The friend, who was on vacation on the island at the time, confirms Boateng's version that he threw a pillow at S. and the lantern merely fell from the table.

But she describes how Boateng hit S. and insulted her.

She told him that too: "Hitting a woman - that's the bottom drawer."

The lawyer, who has been supporting S. on family law issues for years, reports how S. called her at night from the Caribbean: "Jérôme hit me again." Days later, S. appeared in her Berlin office wearing sunglasses.

At 8 p.m., Judge Dingerdissen announced the verdict and emphasized how much this process was shaped by great media interest.

He let the victim's lawyer know that the accused had also "been through something" due to the special circumstances.

Boateng looks counted.

"Testimony against testimony"?

His defense attorney had spoken of a "classic testimony-versus-testimony constellation" and demanded an acquittal. Prosecutor Eckert had demanded a monetary requirement of 1.5 million euros and a prison sentence of one and a half years - suspended on probation.

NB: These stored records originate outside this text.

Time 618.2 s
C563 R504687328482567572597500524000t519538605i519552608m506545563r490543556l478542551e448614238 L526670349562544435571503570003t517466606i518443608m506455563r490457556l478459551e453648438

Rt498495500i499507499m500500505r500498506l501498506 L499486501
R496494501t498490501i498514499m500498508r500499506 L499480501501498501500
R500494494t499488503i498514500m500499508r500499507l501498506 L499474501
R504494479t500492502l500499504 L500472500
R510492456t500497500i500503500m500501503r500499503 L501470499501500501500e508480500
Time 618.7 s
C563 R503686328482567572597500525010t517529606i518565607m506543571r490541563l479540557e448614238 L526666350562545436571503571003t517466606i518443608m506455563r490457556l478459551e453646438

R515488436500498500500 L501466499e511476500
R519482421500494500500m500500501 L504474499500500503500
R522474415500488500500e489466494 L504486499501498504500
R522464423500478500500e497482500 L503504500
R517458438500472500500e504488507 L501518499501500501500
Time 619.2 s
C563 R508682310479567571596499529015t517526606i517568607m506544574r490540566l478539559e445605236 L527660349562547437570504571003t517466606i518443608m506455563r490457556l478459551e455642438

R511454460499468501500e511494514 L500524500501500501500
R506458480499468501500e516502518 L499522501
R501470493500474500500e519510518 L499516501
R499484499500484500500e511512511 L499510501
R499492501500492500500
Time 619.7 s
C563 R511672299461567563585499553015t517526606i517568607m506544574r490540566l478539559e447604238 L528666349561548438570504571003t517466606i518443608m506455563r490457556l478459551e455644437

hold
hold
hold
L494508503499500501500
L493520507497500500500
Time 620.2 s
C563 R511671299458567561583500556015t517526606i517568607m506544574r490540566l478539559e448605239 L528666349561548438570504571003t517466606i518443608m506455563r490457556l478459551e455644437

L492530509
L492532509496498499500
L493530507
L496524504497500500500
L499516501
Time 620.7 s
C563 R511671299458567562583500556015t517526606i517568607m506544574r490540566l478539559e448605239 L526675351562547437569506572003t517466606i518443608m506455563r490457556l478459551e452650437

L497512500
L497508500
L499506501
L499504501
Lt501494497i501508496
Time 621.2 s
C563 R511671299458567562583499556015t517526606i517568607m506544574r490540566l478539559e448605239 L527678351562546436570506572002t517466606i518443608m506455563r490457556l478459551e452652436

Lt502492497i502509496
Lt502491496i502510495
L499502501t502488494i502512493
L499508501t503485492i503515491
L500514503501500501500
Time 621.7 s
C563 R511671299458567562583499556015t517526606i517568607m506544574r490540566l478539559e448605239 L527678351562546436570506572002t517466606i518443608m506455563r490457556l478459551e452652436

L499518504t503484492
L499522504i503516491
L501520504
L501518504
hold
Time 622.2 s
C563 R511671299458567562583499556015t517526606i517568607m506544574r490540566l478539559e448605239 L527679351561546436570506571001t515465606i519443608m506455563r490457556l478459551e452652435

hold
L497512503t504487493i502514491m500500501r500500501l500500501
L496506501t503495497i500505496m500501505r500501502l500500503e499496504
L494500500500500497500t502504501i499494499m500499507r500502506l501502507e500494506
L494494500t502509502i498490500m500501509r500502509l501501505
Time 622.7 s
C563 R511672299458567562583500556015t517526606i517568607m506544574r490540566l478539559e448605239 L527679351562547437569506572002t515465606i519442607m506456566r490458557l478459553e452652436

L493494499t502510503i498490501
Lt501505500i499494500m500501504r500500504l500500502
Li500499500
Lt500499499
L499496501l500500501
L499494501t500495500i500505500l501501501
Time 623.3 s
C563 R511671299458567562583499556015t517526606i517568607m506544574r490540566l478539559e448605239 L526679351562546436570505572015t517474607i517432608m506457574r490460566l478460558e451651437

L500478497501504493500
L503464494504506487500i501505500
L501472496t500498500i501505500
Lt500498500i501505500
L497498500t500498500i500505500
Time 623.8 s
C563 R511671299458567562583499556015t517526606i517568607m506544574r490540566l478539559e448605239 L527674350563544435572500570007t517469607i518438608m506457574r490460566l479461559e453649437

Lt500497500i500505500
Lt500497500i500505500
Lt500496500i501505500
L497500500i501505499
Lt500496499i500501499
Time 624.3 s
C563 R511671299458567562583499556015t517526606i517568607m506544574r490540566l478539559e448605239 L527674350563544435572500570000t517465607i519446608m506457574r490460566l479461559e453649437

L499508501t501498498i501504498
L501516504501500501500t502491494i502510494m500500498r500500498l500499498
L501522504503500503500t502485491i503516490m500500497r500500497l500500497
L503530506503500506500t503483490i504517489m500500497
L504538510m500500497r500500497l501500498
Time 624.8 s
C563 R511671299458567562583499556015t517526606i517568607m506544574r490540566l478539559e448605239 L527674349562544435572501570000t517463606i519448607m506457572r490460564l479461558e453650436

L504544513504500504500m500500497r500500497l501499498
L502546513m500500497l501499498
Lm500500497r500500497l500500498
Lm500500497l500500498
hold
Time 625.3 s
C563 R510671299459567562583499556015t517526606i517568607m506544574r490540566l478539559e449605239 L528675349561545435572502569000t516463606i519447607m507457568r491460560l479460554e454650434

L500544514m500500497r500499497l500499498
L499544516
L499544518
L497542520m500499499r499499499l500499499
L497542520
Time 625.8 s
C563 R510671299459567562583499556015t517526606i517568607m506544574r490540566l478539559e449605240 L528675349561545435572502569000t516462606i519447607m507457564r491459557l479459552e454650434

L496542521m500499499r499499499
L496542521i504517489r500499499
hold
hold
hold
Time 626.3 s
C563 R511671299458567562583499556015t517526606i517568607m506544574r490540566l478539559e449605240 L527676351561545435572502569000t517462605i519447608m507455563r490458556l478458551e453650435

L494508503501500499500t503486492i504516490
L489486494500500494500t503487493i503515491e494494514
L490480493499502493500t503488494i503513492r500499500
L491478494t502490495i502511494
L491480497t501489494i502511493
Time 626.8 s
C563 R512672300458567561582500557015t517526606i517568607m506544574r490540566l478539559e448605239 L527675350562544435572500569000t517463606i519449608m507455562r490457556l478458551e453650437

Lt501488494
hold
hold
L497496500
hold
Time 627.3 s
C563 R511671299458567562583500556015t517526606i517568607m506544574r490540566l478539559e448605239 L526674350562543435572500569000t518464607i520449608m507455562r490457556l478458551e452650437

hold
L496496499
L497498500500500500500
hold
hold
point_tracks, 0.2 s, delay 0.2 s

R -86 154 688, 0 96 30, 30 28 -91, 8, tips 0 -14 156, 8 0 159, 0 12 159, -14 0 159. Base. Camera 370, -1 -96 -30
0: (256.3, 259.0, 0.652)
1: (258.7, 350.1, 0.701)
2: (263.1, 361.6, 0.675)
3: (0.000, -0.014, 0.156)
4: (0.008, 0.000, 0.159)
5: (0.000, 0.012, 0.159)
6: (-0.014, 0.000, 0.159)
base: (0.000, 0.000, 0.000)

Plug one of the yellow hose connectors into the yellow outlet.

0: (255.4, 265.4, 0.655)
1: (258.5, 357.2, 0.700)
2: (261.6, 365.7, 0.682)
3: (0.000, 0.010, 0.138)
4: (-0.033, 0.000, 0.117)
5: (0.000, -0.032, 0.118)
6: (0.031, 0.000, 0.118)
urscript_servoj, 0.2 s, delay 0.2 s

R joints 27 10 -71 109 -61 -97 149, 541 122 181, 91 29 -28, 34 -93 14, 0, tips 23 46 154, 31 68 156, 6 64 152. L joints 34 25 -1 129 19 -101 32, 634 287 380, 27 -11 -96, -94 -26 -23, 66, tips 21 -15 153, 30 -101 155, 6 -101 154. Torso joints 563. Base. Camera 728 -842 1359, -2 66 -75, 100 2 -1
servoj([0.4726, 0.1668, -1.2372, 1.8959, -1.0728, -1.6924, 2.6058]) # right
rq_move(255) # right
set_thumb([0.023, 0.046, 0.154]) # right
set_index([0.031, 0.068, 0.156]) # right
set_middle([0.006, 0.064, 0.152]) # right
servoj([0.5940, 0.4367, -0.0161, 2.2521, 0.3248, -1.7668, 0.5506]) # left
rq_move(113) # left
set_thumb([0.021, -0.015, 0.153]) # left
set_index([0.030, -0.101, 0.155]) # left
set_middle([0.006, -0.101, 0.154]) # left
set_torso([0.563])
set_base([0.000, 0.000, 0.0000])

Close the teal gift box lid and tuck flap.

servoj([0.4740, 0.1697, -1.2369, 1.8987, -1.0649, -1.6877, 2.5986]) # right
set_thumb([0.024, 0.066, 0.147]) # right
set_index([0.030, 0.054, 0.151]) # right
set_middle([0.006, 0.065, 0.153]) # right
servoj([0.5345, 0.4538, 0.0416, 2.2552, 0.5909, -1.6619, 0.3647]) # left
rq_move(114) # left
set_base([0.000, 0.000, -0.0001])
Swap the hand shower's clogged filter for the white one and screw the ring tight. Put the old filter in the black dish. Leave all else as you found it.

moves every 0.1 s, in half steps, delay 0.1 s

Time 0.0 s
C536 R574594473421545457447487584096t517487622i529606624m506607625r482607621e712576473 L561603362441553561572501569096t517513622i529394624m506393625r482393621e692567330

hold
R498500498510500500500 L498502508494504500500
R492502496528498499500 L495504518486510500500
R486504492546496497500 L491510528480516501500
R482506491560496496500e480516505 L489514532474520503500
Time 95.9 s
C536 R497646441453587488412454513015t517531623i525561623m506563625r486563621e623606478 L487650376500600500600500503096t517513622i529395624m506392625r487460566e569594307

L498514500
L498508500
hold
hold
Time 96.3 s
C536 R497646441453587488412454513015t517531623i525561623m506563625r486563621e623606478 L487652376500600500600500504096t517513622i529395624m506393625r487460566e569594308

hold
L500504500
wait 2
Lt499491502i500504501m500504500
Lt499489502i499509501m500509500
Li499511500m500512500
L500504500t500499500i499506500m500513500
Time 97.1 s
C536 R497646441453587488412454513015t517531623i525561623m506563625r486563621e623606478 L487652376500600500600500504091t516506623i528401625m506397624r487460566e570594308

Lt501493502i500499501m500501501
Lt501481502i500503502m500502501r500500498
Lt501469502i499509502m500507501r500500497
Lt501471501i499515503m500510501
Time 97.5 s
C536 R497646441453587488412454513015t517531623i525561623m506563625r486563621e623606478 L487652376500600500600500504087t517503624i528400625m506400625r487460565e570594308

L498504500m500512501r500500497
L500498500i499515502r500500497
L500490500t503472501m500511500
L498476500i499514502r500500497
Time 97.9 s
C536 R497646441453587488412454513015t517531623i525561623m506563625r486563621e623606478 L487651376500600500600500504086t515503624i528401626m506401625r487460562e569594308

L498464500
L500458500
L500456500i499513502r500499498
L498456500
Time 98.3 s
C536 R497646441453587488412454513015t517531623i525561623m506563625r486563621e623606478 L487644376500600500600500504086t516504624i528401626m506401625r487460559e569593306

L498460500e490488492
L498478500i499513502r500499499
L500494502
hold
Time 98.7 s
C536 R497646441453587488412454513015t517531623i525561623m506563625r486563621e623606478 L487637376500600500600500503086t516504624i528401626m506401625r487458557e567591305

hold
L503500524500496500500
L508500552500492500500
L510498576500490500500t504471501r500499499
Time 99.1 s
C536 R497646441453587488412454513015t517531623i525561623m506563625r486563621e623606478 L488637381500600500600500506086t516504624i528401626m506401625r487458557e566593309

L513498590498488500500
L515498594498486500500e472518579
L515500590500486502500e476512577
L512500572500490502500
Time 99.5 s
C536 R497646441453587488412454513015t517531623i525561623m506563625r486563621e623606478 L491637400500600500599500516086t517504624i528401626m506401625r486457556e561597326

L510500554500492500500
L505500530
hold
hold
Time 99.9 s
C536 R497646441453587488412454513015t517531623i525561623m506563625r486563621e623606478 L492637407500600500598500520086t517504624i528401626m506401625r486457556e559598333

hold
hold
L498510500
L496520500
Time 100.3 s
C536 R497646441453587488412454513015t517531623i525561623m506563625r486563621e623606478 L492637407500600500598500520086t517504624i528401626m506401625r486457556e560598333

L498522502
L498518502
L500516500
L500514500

That would have been interesting, because on this day of the trial, of all things, "other victims" reported to the public prosecutor. It can be assumed that these are women who have met professional footballers in recent years.

Regardless of possible new investigations, the proceedings in the case of his former partner Kasia Lenhardt were resumed one day after her suicide.

The 25-year-old model was dead on February 9, 2021 in the apartment in Berlin that Boateng is said to have rented for her.

A week before her death, the professional footballer announced the separation: on his Instagram profile with more than seven million followers.

Shortly before, he had announced his new relationship status in the "Bild" interview, with the headline: "My ex wanted to destroy me." Destroying him and his career and taking his children away from him.

In her plea in the Munich courtroom, public prosecutor Eckert said that at the end of this trial both of them were victims: Jèrôme Boateng as well as his partner S. "They are victims of their mutual toxic relationship."